With this configuration the loss in the tower grounds is -0.7 db and -1.0 db in the antenna ground, for a net gain of 1.4 dbi. The azimuth pattern is almost perfectly omni-directional. Improved tower grounds increase efficiency while the azimuth pattern becomes slightly asymmetric, with a broadside gain ~0.5 db better than in end fire. My towers are aligned approximately northeast towards Europe to facilitate wire yagis should I choose to do so at some future date.
With the electrical length increased to 55 meters the gain increases ~0.15 db as interaction decreases. This is negligible. The 2:1 SWR bandwidth in both cases is 100 kHz, without a matching network. With a better radial system the impedance would fall and require a simple L-network. However that does not change the SWR bandwidth.

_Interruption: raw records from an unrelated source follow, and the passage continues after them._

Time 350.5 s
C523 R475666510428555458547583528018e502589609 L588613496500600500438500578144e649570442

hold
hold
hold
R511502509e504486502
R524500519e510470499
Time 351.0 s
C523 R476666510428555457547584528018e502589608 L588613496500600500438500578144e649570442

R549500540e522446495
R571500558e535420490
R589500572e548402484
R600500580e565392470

This antenna is simpler and has somewhat better performance than my existing T-top wire vertical. All it requires is a catenary rope between the 40 meter levels of the towers. It would in actuality have to be at least 1 meter lower to avoid the rotation loops for the yagis on the 140 meter tower.

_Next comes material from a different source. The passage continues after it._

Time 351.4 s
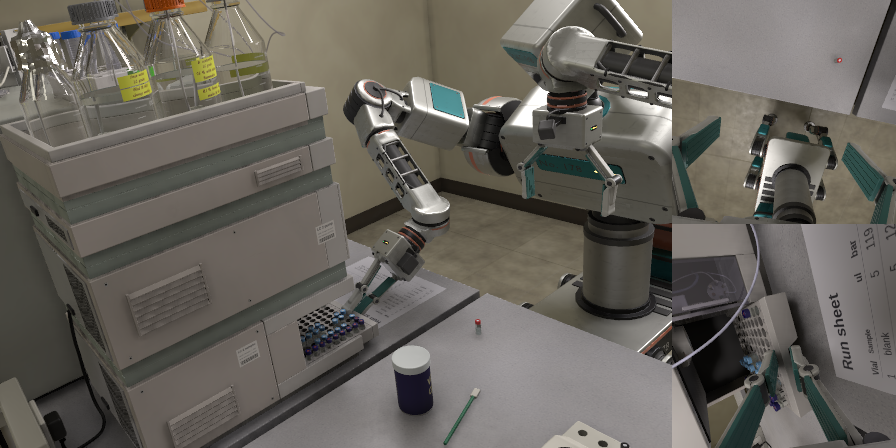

With sag in the centre of the span the true height would be around 36 to 37 meters, requiring a short capacitance hat suspended from the rope or dealt with at the feed point matching network. Gain loss for the slight length reduction is negligible. Were I to have a catenary rope to support a low band yagi it would be at a lower height and therefore require a longer capacitance hat for the 160 meter vertical.
Exploiting interactions
I am pleased that placing a wire vertical between the towers produces a better omni-directional pattern than with just the one tower. This is cause less by the symmetry of being between two towers than the increased distance (30 m) between antenna and tower. The base of my 160 meter antenna is only 20 meters from the 150' tower and the upper arm of the T-top gets to within ~10 meters. Modelling confirms the distance sensitive interaction.

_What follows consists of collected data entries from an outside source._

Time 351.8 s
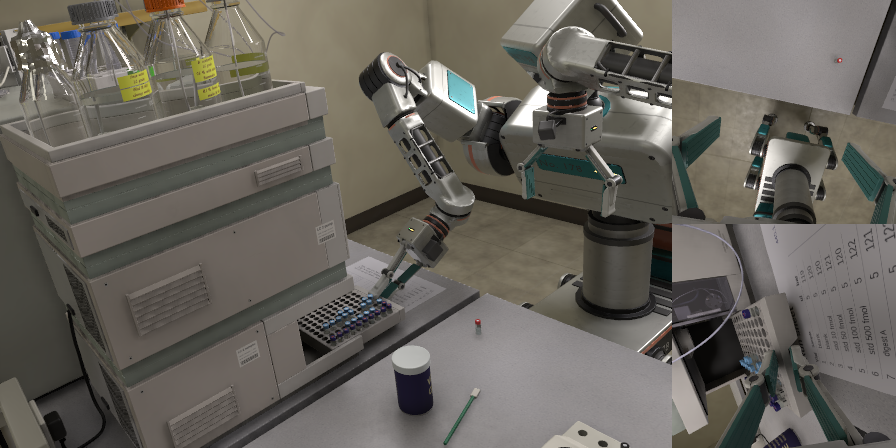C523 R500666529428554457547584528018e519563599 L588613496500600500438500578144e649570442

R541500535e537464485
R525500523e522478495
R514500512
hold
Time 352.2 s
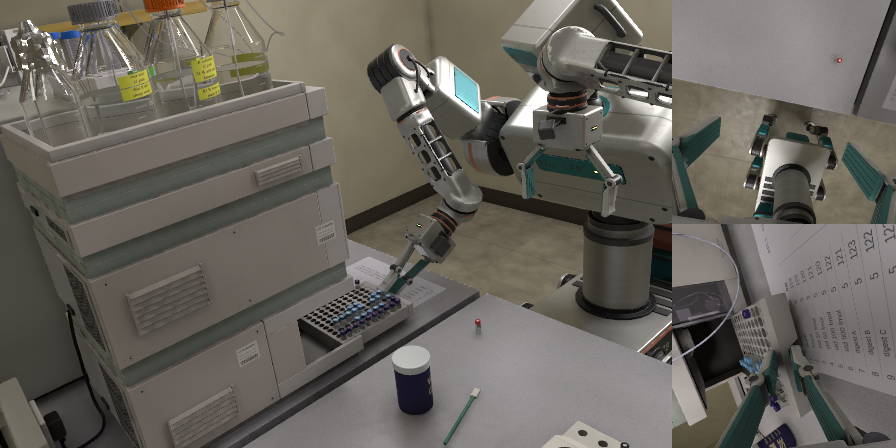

With a 0.18λ spacing it is natural to think about a 3 element yagi switchable northeast and southwest, along with the omni-directional mode. It would require putting radials, switches and loading elements on the towers. For an antenna that requires the radials to be rolled up each spring that's a lot of work. Further, the antenna may preclude using the antennas on both towers while operating in yagi mode on 160 meters.
Is it worth it? Maybe. At the very least a model is justified to explore what is possible. Several decibels on top band can go a long way to improved contest scores. Implementation, if it occurs, won't happen until at least 2020. I have more than enough to do in 2019.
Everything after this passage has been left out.